Sergio Bevilacqua legge “la memoria di Pietro Fornari” di Emanuele Ferraresi

Il ritorno a casa fu emozionante, soprattutto perché non ricordavo di avere quel televisore e quel mobile in salotto. Anche un paio di quadri alle pareti erano novità assolute, ma mi sforzai di non mostrare stupore per la loro presenza. Mio figlio era a scuola e presi a gironzolare per le stanze. Era strano ciò che vivevo: ricordavo l’insieme, ma faticavo a riconoscere i dettagli, ad esempio la disposizione o le tende. Ben sapendo quale cura Elvira avesse della casa, non ero stupito di trovare tende nuove di zecca o qualche tappeto mai visto. Gli altri mobili sembravano gli stessi, ma al contempo erano diversi; non riconoscevo i soprammobili, che però avevano un che di famigliare. Mi stupiva il fatto che sentissi d’essere a casa, ma non propriamente a casa mia, come se mi trovassi a casa di un amico da cui vado ogni tanto.
Mi sedetti sul divano e presi il telecomando della tv. In ospedale mi facevano vedere Matlock, Cobra 11, o qualche quiz nazionalpopolare e di quella televisione spazzatura ne avevo piene le scatole. Ora ero a casa mia e il telecomando lo usavo io. Però non avevo mai visto quell’apparecchio e quindi trafficai un po’ prima di riuscire a trovare i canali e le funzioni che mi interessavano.

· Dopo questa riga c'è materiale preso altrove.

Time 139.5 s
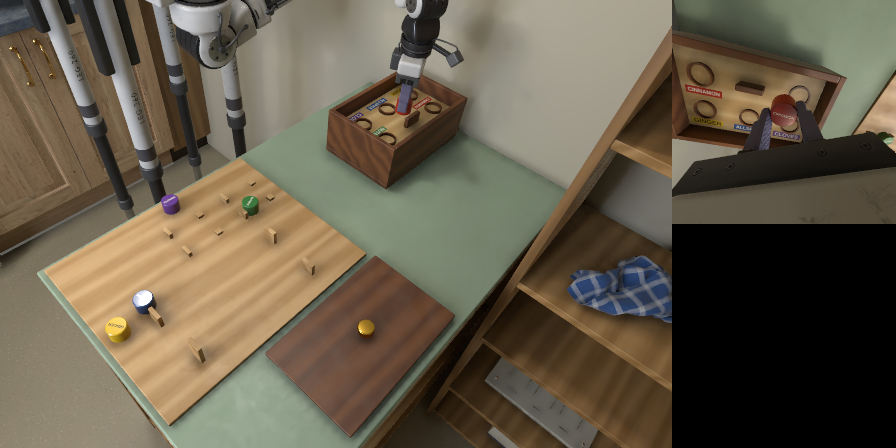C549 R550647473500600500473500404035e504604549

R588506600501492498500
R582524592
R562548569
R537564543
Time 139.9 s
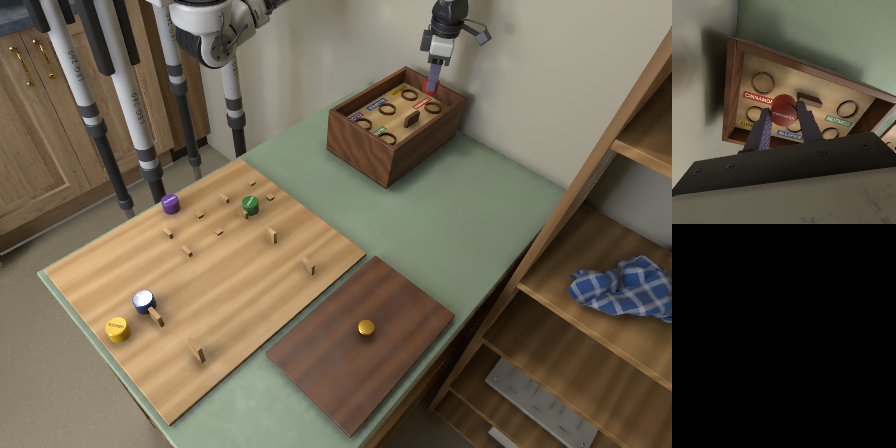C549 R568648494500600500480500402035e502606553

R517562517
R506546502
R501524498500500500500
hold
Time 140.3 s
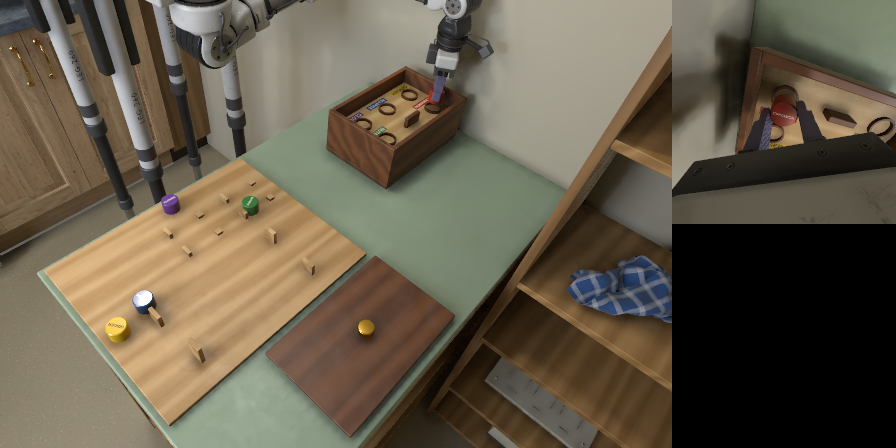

Accesi lo sconosciuto televisore a cristalli liquidi e scoprii che disponeva di canali a pagamento che trasmettevano senza pubblicità e in alta definizione. Feci un poco di zapping e mi imbattei in un film, “La Casa Russia”, con Sean Connery e una eterea Michelle Pfeiffer. Avevo già visto quel film almeno due volte, ma riguardandolo quel mattino mi accorsi di ricordare alcune scene, alcuni dettagli, ma non la storia. Quando i due protagonisti parlavano sulla cima del campanile, tra le campane del monastero di Novodevici a Mosca, il contenuto del loro dialogo mi era noto, ma non ricordavo il resto della trama.
Un dettaglio attirò la mia attenzione. Mi chiedevo come si facesse a guardare negli occhi Michelle Pfeiffer. Su questo particolare irragionevole mi fissai, su come guardare negli occhi una donna che li aveva così grandi, belli e… distanti. Se per un caso fortunato e assurdo potessi dedicare un intero stipendio per offrirle una cena, come farei a guardarla negli occhi, intendo in entrambi gli occhi? Dopo averci pensato un po’ decisi che avrei dovuto guardarne uno alla volta, perché era impossibile fissarli insieme entrambi. E in questa assurda considerazione persi quasi il filo della storia.
Quando il film stava per finire arrivarono mia moglie e Filippo, il mio aviatore. Per la verità speravo mi accogliesse con più calore. Filippo buttò lo zaino in un angolo e mi salutò distrattamente, prima di chiudersi in bagno per qualche minuto. Quando uscì venne ad abbracciarmi quasi con distacco, stringendomi appena. Era ormai più alto di me e mi sovrastò, ma nonostante l’abbraccio che mi avvolse lo sentii distante, lontano, come io fossi stato l’occhio sinistro della Pfeiffer e lui l’altro.